Le specie da monitorare sono quelle tipiche dei nostri fondali: cernia, corvina, dentice, sarago, posidonia, Caulerpa racemosa (un'alga tropicale invasiva), Pinna nobilis (il bivalve gigante del Mediterraneo) e gorgonie.

Il DES si basa sul sistema informatico messo a punto dal DAN per la raccolta di informazioni finalizzata alla sicurezza delle immersioni: i dati delle immersioni saranno raccolti attraverso un software dedicato. Le "schede di immersione" potranno essere realizzate su carta o su supporto informatico, con la possibilità di inviare foto a conferma dei dati rilevati.

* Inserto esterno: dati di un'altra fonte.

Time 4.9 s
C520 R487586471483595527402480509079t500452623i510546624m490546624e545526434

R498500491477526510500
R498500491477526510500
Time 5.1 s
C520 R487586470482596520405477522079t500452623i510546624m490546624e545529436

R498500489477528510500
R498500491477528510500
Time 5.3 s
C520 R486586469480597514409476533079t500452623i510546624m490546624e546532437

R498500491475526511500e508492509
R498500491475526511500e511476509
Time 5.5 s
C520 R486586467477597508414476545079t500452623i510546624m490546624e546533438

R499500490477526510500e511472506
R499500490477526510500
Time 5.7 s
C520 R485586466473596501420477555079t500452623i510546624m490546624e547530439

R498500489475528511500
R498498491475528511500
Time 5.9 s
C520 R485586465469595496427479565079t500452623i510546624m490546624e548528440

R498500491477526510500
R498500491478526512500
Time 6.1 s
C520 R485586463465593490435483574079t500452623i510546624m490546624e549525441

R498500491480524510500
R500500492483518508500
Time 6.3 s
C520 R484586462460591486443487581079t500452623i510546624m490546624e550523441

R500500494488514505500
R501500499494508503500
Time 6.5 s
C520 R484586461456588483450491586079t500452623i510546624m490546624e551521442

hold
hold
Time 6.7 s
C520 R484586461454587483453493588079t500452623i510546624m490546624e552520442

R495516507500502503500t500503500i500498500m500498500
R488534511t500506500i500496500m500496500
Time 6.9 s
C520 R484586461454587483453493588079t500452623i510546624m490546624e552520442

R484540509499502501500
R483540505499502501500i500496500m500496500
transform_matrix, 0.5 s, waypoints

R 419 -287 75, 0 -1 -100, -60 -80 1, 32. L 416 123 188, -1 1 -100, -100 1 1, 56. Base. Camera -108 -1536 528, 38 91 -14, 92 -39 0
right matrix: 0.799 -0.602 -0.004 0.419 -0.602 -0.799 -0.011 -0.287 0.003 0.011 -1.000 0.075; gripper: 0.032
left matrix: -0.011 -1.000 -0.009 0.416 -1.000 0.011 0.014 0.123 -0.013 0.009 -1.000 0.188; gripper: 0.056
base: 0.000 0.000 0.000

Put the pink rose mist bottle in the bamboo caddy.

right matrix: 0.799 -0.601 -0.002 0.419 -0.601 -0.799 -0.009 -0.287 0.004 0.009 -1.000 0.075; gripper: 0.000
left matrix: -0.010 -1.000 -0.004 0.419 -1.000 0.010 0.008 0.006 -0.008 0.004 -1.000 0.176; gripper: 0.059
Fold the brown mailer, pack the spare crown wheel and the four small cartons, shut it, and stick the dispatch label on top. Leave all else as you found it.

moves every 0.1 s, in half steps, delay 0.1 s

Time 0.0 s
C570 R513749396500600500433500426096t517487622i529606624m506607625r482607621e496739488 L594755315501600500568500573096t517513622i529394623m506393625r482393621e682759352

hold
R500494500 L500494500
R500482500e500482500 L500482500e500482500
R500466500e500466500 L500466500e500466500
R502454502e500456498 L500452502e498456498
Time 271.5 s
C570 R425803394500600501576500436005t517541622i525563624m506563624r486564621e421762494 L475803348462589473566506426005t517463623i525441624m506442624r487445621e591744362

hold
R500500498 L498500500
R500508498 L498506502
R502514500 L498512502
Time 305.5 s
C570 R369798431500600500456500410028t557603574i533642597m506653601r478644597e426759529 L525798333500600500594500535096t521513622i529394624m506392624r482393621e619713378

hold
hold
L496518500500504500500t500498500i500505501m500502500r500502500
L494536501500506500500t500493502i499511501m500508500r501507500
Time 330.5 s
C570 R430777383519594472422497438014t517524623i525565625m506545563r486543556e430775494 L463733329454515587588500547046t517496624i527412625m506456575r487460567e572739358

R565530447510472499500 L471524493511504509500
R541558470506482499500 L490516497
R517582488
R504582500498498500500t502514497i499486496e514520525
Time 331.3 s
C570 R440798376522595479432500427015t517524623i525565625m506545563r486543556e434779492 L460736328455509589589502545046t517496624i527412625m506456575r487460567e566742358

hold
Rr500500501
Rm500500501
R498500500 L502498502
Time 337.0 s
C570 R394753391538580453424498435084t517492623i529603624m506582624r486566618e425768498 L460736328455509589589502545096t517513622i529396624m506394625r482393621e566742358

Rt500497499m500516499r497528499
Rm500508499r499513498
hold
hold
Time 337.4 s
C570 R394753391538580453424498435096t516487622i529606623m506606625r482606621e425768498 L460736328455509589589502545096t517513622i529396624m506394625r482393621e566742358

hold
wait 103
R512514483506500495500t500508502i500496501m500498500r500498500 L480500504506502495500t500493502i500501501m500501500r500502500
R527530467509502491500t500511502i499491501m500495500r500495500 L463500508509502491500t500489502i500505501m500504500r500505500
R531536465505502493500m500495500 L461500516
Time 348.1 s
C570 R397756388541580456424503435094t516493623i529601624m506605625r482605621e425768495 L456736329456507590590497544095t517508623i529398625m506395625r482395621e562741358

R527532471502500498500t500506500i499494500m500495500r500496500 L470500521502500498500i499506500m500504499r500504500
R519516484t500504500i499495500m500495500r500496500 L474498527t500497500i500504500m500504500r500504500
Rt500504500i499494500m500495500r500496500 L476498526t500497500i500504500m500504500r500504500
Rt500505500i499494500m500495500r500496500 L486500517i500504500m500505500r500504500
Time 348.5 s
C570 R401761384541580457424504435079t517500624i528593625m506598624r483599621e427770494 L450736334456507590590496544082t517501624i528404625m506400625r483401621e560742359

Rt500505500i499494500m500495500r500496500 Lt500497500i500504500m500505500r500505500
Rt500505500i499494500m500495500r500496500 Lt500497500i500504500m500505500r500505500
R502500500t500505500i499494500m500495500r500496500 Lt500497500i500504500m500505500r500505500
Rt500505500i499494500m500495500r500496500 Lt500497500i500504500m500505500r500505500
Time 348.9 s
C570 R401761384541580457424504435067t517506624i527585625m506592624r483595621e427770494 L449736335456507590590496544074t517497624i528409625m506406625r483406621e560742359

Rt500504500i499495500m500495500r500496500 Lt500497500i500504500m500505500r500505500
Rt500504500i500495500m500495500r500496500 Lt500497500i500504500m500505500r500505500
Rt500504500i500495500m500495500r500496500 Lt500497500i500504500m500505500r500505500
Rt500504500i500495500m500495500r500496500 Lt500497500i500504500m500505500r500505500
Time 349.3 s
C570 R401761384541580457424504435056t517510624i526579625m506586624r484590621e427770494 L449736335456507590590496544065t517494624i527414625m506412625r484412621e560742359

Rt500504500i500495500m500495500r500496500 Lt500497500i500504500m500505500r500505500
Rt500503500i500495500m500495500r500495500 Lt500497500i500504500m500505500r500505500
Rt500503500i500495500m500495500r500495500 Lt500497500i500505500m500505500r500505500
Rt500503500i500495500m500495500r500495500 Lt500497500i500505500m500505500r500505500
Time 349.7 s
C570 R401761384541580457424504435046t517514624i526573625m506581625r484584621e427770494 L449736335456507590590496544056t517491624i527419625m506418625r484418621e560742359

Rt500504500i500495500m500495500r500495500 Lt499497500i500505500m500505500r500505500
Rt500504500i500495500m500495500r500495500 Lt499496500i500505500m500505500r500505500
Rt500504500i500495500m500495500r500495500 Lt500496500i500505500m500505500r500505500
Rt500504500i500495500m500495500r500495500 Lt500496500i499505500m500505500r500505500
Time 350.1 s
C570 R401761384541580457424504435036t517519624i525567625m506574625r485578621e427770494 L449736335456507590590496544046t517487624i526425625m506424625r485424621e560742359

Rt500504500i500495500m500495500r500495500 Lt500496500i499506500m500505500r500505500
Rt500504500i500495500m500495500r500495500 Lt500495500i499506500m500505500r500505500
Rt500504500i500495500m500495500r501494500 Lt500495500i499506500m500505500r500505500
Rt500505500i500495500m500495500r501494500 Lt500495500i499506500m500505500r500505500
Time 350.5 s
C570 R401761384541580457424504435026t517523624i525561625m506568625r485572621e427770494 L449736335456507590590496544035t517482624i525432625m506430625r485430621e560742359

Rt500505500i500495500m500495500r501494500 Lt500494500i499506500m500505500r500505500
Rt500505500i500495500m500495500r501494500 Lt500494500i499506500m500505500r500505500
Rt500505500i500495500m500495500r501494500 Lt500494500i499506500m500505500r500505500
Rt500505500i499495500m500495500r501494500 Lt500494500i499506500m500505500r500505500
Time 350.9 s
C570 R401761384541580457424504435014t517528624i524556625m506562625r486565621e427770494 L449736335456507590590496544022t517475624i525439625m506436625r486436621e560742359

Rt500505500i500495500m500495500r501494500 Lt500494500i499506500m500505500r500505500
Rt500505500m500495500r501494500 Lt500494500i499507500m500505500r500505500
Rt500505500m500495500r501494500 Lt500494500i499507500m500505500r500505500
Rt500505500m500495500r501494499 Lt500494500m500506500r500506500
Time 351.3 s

I dati raccolti saranno usati per produrre un rapporto sintetico sulla qualità dell'ambiente sottomarino. Singole osservazioni particolarmente importanti potranno essere utilizzate da Greenpeace come spunto per successivi approfondimenti.

Per il DES, la NASE ha messo a disposizione i suoi 150 centri in Italia: 2500 istruttori, 7000 nuovi subacquei l'anno e 30.000 subacquei certificati negli anni. L'obiettivo della NASE è coinvolgere nel progetto tutte le sue strutture per contribuire alla ricerca e al rispetto dell'ambiente. NASE collaborerà con Greenpeace anche per un monitoraggio dei fondali delle Aree Marine Protette.

I sub non possono limitarsi a essere solo spettatori del continuo degrado del Mediterraneo.